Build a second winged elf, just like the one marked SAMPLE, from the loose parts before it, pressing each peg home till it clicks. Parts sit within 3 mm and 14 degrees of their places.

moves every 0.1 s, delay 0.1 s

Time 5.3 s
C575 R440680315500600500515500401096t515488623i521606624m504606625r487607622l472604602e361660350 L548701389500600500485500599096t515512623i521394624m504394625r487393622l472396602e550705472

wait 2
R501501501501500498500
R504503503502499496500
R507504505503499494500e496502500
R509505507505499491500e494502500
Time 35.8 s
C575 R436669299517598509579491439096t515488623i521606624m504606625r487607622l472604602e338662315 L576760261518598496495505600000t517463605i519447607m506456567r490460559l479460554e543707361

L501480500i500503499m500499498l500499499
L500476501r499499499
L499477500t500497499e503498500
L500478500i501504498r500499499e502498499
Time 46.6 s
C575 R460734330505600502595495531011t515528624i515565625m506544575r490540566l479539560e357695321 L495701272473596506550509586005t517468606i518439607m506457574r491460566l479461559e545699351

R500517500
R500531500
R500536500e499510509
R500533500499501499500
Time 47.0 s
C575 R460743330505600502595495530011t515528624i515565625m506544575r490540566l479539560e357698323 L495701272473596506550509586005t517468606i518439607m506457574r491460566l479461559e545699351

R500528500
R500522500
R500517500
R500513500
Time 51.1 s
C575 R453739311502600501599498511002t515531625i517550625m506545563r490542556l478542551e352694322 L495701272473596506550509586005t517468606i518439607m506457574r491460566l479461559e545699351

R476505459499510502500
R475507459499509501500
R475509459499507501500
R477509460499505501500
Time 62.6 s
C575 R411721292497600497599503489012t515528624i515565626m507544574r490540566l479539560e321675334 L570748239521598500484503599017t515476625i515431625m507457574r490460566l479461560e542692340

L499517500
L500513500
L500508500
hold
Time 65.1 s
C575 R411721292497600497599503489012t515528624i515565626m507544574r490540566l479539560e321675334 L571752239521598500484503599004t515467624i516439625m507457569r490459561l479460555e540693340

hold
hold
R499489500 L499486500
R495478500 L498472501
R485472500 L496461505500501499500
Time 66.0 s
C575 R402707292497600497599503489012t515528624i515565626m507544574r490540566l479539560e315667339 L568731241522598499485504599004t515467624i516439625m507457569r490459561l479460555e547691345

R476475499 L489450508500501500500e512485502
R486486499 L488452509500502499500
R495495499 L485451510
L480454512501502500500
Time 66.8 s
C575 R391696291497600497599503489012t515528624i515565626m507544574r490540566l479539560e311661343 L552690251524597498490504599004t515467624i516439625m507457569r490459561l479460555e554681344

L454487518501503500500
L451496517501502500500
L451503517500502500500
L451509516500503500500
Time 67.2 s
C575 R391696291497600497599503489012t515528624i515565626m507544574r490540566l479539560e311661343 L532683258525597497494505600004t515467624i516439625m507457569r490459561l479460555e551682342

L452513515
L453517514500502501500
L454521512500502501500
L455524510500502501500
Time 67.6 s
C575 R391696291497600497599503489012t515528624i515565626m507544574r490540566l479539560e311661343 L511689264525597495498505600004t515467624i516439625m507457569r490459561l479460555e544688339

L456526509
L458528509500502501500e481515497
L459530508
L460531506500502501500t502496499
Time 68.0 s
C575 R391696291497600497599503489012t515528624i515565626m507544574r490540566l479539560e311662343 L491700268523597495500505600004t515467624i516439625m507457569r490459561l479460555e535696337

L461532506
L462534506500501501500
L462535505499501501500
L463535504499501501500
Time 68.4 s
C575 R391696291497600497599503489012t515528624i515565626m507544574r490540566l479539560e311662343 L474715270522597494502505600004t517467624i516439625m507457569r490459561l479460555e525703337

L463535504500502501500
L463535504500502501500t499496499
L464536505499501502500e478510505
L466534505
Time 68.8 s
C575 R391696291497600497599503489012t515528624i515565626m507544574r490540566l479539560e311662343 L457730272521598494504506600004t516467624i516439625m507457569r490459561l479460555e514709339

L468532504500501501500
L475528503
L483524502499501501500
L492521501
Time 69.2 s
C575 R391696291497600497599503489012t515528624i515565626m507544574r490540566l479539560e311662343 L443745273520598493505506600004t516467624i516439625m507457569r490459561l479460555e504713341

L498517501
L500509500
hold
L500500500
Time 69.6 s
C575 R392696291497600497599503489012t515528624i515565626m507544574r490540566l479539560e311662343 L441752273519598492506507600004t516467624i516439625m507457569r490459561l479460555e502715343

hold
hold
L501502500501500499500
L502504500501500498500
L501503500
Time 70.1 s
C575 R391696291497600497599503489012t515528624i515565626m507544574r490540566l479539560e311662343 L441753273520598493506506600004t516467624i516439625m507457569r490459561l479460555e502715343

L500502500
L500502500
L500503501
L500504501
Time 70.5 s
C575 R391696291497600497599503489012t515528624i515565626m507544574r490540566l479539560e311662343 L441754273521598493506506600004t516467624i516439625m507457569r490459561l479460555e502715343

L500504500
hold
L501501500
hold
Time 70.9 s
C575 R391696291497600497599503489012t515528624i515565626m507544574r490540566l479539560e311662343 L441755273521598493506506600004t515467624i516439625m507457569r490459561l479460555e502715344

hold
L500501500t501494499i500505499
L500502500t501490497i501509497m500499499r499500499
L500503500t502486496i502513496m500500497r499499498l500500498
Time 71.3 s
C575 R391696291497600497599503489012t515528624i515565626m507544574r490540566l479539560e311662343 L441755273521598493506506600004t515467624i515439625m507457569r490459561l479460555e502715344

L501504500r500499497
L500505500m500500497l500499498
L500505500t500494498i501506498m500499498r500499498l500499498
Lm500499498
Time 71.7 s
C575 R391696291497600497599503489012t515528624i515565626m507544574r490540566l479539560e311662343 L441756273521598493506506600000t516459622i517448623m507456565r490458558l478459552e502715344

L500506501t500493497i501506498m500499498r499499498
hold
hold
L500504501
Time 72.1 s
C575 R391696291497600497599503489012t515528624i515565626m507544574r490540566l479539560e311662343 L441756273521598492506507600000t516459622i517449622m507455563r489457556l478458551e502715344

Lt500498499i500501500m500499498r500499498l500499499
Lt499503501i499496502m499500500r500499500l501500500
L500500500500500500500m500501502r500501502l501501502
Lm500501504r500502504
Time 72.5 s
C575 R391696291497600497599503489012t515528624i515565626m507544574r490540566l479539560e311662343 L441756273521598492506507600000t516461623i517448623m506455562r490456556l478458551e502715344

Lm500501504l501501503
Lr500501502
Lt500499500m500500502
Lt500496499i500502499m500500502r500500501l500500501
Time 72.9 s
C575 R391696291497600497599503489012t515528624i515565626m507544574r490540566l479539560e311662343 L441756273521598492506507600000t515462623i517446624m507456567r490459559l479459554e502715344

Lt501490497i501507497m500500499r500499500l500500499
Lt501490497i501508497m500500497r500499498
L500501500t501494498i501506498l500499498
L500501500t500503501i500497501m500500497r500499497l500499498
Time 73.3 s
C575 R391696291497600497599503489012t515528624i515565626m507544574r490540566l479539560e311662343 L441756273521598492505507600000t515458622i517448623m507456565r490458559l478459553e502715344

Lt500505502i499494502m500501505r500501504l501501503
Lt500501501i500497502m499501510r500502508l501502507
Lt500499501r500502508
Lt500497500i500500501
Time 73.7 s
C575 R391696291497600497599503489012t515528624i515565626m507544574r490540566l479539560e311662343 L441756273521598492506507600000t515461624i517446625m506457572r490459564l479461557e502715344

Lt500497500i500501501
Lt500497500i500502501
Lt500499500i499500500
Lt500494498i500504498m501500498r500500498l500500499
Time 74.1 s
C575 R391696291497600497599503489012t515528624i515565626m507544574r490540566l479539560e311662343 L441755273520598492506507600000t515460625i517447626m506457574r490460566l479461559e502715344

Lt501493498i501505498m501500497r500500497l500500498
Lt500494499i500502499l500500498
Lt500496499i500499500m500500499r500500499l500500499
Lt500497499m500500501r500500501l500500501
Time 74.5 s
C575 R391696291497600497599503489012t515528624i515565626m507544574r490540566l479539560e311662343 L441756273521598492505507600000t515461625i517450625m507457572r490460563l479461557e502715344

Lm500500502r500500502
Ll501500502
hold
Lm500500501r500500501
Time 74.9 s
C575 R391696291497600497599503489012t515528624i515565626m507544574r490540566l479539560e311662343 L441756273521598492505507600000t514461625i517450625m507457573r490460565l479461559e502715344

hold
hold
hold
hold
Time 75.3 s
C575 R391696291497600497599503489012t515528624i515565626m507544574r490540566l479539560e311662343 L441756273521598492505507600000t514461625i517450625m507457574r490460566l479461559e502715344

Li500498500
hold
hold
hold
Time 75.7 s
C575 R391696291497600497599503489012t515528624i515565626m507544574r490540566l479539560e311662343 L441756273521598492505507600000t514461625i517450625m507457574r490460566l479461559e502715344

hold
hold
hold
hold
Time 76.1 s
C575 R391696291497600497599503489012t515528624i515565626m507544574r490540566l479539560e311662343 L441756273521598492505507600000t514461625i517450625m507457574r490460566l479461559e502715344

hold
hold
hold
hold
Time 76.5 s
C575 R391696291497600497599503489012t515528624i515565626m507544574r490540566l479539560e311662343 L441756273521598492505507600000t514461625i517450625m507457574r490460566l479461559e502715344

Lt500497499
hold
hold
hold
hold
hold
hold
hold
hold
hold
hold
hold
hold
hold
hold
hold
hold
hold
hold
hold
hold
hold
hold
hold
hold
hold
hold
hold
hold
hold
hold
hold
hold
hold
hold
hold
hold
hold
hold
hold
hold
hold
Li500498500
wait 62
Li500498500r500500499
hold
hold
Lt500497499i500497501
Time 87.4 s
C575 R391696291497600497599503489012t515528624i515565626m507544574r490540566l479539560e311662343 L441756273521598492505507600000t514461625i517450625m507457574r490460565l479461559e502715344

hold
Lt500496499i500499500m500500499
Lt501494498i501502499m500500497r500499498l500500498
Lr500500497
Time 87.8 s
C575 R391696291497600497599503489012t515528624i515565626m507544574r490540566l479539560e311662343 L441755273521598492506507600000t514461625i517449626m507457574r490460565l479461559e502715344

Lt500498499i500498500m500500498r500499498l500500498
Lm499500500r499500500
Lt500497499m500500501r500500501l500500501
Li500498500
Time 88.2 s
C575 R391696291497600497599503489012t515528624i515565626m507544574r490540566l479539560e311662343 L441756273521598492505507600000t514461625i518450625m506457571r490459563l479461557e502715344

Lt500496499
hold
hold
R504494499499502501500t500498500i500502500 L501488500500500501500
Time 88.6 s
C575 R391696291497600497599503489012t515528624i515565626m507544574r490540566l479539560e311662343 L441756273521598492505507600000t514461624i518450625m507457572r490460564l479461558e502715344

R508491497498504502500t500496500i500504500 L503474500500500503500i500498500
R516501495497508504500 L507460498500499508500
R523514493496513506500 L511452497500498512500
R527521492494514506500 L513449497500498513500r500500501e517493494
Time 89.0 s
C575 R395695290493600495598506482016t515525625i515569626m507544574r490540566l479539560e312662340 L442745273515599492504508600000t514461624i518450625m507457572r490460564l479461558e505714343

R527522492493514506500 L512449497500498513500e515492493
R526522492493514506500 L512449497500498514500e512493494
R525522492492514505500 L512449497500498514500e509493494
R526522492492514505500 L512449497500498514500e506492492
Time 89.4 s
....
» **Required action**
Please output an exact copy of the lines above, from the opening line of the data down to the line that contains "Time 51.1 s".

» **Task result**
Build a second winged elf, just like the one marked SAMPLE, from the loose parts before it, pressing each peg home till it clicks. Parts sit within 3 mm and 14 degrees of their places.

moves every 0.1 s, delay 0.1 s

Time 5.3 s
C575 R440680315500600500515500401096t515488623i521606624m504606625r487607622l472604602e361660350 L548701389500600500485500599096t515512623i521394624m504394625r487393622l472396602e550705472

wait 2
R501501501501500498500
R504503503502499496500
R507504505503499494500e496502500
R509505507505499491500e494502500
Time 35.8 s
C575 R436669299517598509579491439096t515488623i521606624m504606625r487607622l472604602e338662315 L576760261518598496495505600000t517463605i519447607m506456567r490460559l479460554e543707361

L501480500i500503499m500499498l500499499
L500476501r499499499
L499477500t500497499e503498500
L500478500i501504498r500499499e502498499
Time 46.6 s
C575 R460734330505600502595495531011t515528624i515565625m506544575r490540566l479539560e357695321 L495701272473596506550509586005t517468606i518439607m506457574r491460566l479461559e545699351

R500517500
R500531500
R500536500e499510509
R500533500499501499500
Time 47.0 s
C575 R460743330505600502595495530011t515528624i515565625m506544575r490540566l479539560e357698323 L495701272473596506550509586005t517468606i518439607m506457574r491460566l479461559e545699351

R500528500
R500522500
R500517500
R500513500
Time 51.1 s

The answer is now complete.